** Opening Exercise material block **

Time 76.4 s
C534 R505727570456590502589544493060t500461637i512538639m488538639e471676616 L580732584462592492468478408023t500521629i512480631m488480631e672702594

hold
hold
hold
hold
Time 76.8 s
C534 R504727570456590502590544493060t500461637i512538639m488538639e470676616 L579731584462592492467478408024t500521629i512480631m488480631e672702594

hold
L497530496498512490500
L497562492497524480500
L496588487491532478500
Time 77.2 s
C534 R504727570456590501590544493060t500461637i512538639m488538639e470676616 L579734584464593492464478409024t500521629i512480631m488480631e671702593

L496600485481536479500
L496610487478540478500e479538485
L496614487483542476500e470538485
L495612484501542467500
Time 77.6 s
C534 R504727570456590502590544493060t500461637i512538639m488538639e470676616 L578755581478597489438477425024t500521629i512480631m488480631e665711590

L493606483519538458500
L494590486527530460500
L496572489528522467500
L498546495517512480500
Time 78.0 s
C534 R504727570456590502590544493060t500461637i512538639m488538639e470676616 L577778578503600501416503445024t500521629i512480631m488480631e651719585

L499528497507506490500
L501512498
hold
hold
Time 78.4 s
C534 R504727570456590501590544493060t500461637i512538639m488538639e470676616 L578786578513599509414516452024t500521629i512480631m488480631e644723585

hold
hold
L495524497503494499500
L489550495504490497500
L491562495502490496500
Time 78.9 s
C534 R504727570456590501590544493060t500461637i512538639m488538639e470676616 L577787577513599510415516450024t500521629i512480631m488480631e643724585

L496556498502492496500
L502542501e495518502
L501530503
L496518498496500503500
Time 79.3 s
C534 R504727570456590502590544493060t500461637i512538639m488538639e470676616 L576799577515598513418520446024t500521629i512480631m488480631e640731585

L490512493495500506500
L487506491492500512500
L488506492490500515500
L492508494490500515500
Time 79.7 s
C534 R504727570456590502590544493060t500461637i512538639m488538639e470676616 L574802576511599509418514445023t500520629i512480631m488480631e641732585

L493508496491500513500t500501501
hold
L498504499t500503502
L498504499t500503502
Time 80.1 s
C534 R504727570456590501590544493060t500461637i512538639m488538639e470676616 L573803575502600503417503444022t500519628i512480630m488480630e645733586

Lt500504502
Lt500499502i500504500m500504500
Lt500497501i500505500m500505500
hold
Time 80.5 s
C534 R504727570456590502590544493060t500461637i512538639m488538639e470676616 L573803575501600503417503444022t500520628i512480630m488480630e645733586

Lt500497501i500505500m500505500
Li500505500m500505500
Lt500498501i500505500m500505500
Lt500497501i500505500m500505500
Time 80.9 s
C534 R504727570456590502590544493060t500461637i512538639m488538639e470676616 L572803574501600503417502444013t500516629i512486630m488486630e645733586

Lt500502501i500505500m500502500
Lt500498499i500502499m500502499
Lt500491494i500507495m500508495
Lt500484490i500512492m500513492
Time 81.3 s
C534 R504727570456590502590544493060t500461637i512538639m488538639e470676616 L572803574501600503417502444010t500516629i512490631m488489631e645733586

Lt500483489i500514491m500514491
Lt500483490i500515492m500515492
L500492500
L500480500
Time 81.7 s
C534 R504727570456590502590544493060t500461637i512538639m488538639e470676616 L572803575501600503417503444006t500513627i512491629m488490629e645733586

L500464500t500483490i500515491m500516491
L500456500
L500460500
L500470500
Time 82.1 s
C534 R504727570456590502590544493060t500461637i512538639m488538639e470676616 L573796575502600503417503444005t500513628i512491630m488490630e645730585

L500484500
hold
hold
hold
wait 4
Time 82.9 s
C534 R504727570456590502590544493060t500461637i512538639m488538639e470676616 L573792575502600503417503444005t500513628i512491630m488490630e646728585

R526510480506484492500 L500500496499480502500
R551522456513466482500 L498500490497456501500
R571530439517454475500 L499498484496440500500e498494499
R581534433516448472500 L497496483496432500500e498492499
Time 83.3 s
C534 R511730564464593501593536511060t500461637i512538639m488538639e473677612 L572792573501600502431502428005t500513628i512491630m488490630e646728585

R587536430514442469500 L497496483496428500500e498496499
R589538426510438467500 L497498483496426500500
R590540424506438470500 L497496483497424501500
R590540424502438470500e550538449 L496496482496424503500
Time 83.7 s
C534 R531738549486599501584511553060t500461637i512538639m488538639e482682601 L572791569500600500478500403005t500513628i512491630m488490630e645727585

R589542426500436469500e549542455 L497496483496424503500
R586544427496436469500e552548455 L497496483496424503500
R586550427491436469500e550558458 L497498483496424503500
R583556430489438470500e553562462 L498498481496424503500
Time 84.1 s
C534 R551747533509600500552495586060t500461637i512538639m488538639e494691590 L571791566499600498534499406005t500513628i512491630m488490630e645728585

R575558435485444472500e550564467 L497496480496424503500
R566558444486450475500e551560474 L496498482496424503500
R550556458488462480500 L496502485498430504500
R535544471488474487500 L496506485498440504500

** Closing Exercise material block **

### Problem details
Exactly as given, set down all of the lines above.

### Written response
Time 76.4 s
C534 R505727570456590502589544493060t500461637i512538639m488538639e471676616 L580732584462592492468478408023t500521629i512480631m488480631e672702594

hold
hold
hold
hold
Time 76.8 s
C534 R504727570456590502590544493060t500461637i512538639m488538639e470676616 L579731584462592492467478408024t500521629i512480631m488480631e672702594

hold
L497530496498512490500
L497562492497524480500
L496588487491532478500
Time 77.2 s
C534 R504727570456590501590544493060t500461637i512538639m488538639e470676616 L579734584464593492464478409024t500521629i512480631m488480631e671702593

L496600485481536479500
L496610487478540478500e479538485
L496614487483542476500e470538485
L495612484501542467500
Time 77.6 s
C534 R504727570456590502590544493060t500461637i512538639m488538639e470676616 L578755581478597489438477425024t500521629i512480631m488480631e665711590

L493606483519538458500
L494590486527530460500
L496572489528522467500
L498546495517512480500
Time 78.0 s
C534 R504727570456590502590544493060t500461637i512538639m488538639e470676616 L577778578503600501416503445024t500521629i512480631m488480631e651719585

L499528497507506490500
L501512498
hold
hold
Time 78.4 s
C534 R504727570456590501590544493060t500461637i512538639m488538639e470676616 L578786578513599509414516452024t500521629i512480631m488480631e644723585

hold
hold
L495524497503494499500
L489550495504490497500
L491562495502490496500
Time 78.9 s
C534 R504727570456590501590544493060t500461637i512538639m488538639e470676616 L577787577513599510415516450024t500521629i512480631m488480631e643724585

L496556498502492496500
L502542501e495518502
L501530503
L496518498496500503500
Time 79.3 s
C534 R504727570456590502590544493060t500461637i512538639m488538639e470676616 L576799577515598513418520446024t500521629i512480631m488480631e640731585

L490512493495500506500
L487506491492500512500
L488506492490500515500
L492508494490500515500
Time 79.7 s
C534 R504727570456590502590544493060t500461637i512538639m488538639e470676616 L574802576511599509418514445023t500520629i512480631m488480631e641732585

L493508496491500513500t500501501
hold
L498504499t500503502
L498504499t500503502
Time 80.1 s
C534 R504727570456590501590544493060t500461637i512538639m488538639e470676616 L573803575502600503417503444022t500519628i512480630m488480630e645733586

Lt500504502
Lt500499502i500504500m500504500
Lt500497501i500505500m500505500
hold
Time 80.5 s
C534 R504727570456590502590544493060t500461637i512538639m488538639e470676616 L573803575501600503417503444022t500520628i512480630m488480630e645733586

Lt500497501i500505500m500505500
Li500505500m500505500
Lt500498501i500505500m500505500
Lt500497501i500505500m500505500
Time 80.9 s
C534 R504727570456590502590544493060t500461637i512538639m488538639e470676616 L572803574501600503417502444013t500516629i512486630m488486630e645733586

Lt500502501i500505500m500502500
Lt500498499i500502499m500502499
Lt500491494i500507495m500508495
Lt500484490i500512492m500513492
Time 81.3 s
C534 R504727570456590502590544493060t500461637i512538639m488538639e470676616 L572803574501600503417502444010t500516629i512490631m488489631e645733586

Lt500483489i500514491m500514491
Lt500483490i500515492m500515492
L500492500
L500480500
Time 81.7 s
C534 R504727570456590502590544493060t500461637i512538639m488538639e470676616 L572803575501600503417503444006t500513627i512491629m488490629e645733586

L500464500t500483490i500515491m500516491
L500456500
L500460500
L500470500
Time 82.1 s
C534 R504727570456590502590544493060t500461637i512538639m488538639e470676616 L573796575502600503417503444005t500513628i512491630m488490630e645730585

L500484500
hold
hold
hold
wait 4
Time 82.9 s
C534 R504727570456590502590544493060t500461637i512538639m488538639e470676616 L573792575502600503417503444005t500513628i512491630m488490630e646728585

R526510480506484492500 L500500496499480502500
R551522456513466482500 L498500490497456501500
R571530439517454475500 L499498484496440500500e498494499
R581534433516448472500 L497496483496432500500e498492499
Time 83.3 s
C534 R511730564464593501593536511060t500461637i512538639m488538639e473677612 L572792573501600502431502428005t500513628i512491630m488490630e646728585

R587536430514442469500 L497496483496428500500e498496499
R589538426510438467500 L497498483496426500500
R590540424506438470500 L497496483497424501500
R590540424502438470500e550538449 L496496482496424503500
Time 83.7 s
C534 R531738549486599501584511553060t500461637i512538639m488538639e482682601 L572791569500600500478500403005t500513628i512491630m488490630e645727585

R589542426500436469500e549542455 L497496483496424503500
R586544427496436469500e552548455 L497496483496424503500
R586550427491436469500e550558458 L497498483496424503500
R583556430489438470500e553562462 L498498481496424503500
Time 84.1 s
C534 R551747533509600500552495586060t500461637i512538639m488538639e494691590 L571791566499600498534499406005t500513628i512491630m488490630e645728585

R575558435485444472500e550564467 L497496480496424503500
R566558444486450475500e551560474 L496498482496424503500
R550556458488462480500 L496502485498430504500
R535544471488474487500 L496506485498440504500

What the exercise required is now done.